3. Trainingsdosis feinjustieren
Mehr Training ist nicht immer besser. Gerade im Herbst kann es sinnvoll sein, die Intensität punktuell zu reduzieren, mentale Einheiten einzubauen oder bewusst Ruhephasen zu schaffen.

4. Raum für Reflexion schaffen
Ein kurzes Wochenjournal kann helfen, Gedanken zu sortieren: Was lief gut? Was war herausfordernd? Was brauche ich nächste Woche? Diese Art von Selbstführung stärkt die Selbstwirksamkeit und entlastet das Gehirn.

5. Gespräche anbieten – ohne Druck
Jugendliche brauchen in dieser Phase offene, wertschätzende Gespräche. Nicht über Leistungen, sondern über ihr Befinden. Sei da, wenn sie dich brauchen – nicht nur als Coach, sondern als Mensch.

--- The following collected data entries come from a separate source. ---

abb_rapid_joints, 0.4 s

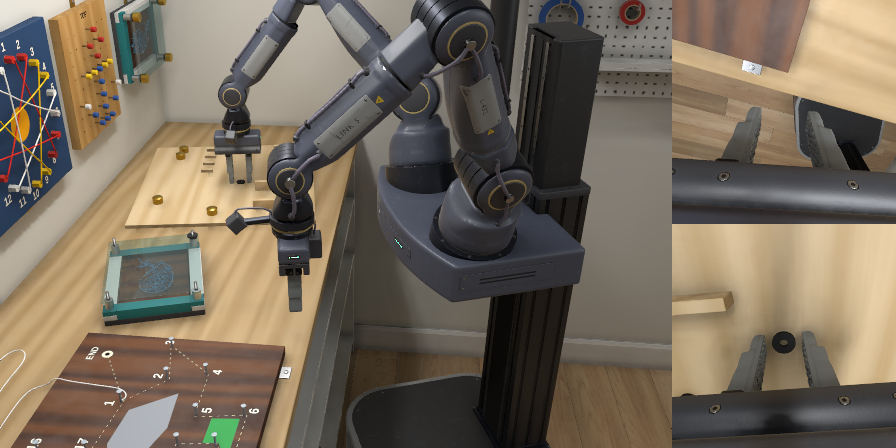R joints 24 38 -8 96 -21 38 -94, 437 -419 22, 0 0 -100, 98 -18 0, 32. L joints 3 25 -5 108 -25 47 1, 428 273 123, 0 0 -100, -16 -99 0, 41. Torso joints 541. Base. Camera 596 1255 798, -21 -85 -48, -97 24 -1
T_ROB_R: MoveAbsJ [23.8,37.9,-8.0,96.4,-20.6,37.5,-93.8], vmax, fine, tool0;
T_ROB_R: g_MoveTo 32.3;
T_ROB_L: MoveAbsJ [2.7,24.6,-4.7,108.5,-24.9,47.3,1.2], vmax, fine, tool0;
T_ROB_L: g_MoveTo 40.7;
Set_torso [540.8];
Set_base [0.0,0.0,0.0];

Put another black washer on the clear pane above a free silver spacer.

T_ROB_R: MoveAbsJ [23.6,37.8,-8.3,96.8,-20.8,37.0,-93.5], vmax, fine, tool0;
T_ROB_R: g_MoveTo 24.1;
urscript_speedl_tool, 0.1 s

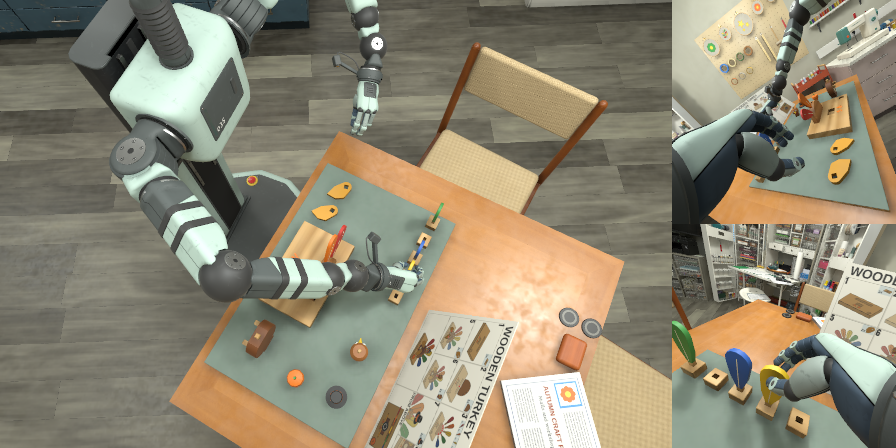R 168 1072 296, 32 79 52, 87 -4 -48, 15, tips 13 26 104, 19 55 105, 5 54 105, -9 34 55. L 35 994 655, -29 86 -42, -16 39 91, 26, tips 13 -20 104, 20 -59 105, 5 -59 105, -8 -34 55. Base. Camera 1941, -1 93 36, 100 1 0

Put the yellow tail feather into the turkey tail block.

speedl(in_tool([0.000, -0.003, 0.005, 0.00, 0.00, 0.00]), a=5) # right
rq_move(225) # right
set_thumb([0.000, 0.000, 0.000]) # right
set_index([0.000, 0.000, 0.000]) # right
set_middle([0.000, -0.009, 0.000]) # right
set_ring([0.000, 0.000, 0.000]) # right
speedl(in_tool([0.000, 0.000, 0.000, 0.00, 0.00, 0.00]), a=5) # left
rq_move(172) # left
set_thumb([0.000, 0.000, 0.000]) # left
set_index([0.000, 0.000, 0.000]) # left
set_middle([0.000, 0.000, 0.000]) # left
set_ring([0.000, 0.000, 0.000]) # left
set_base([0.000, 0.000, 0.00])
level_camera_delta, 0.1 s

Der Herbst ist kein Rückschritt – sondern ein Entwicklungsmoment

Der Leistungsabfall im Herbst ist kein Zeichen von Schwäche, sondern ein völlig natürlicher Prozess – wenn man ihn versteht. Diejenigen, die jetzt Verständnis zeigen, Raum für Anpassung lassen und bewusst gegensteuern, investieren in die mentale Gesundheit und langfristige Leistungsfähigkeit ihrer Athlet:innen.

Vielleicht kannst du den nächsten vermeintlichen Durchhänger also anders betrachten: Nicht als Problem, sondern als Einladung zum Umdenken.

Zum Schluss – mein persönlicher Gedanke

Auch mich fordert diese Jahreszeit immer wieder heraus. Das frühe Aufstehen im Dunkeln, das Training bei Kälte, die Müdigkeit am Nachmittag. Aber ich habe gelernt, diese Phasen ernst zu nehmen – und mit kleinen, machbaren Ritualen gegenzusteuern. Eine Tageslichtlampe, bewusst eingesetzte Pausen, ein Spaziergang in der Sonne, wann immer es geht. Vielleicht ist das keine Wundermedizin – aber es ist ein Anfang.

Gönn auch du den Jugendlichen in deinem Umfeld diesen Anfang. Sie brauchen ihn mehr, als man auf den ersten Blick sieht.